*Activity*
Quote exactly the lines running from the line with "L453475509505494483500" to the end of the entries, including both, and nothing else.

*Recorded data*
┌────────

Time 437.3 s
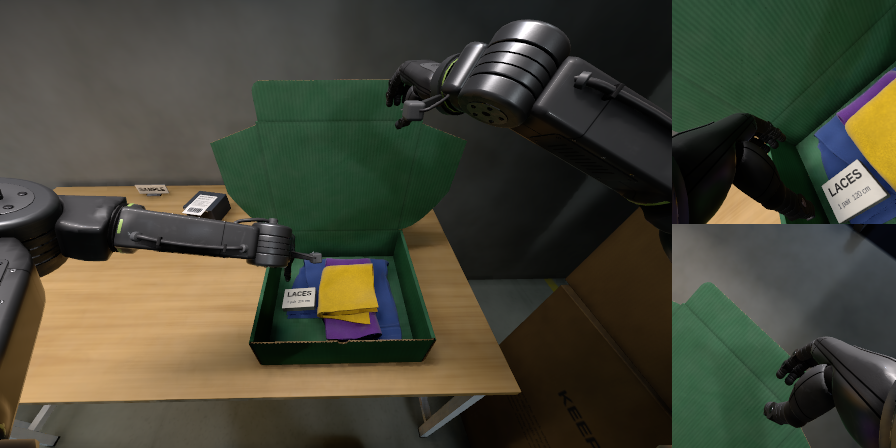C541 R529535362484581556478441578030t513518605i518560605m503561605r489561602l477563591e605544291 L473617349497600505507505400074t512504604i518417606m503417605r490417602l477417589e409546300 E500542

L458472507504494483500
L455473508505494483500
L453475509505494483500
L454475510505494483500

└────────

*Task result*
L453475509505494483500
L454475510505494483500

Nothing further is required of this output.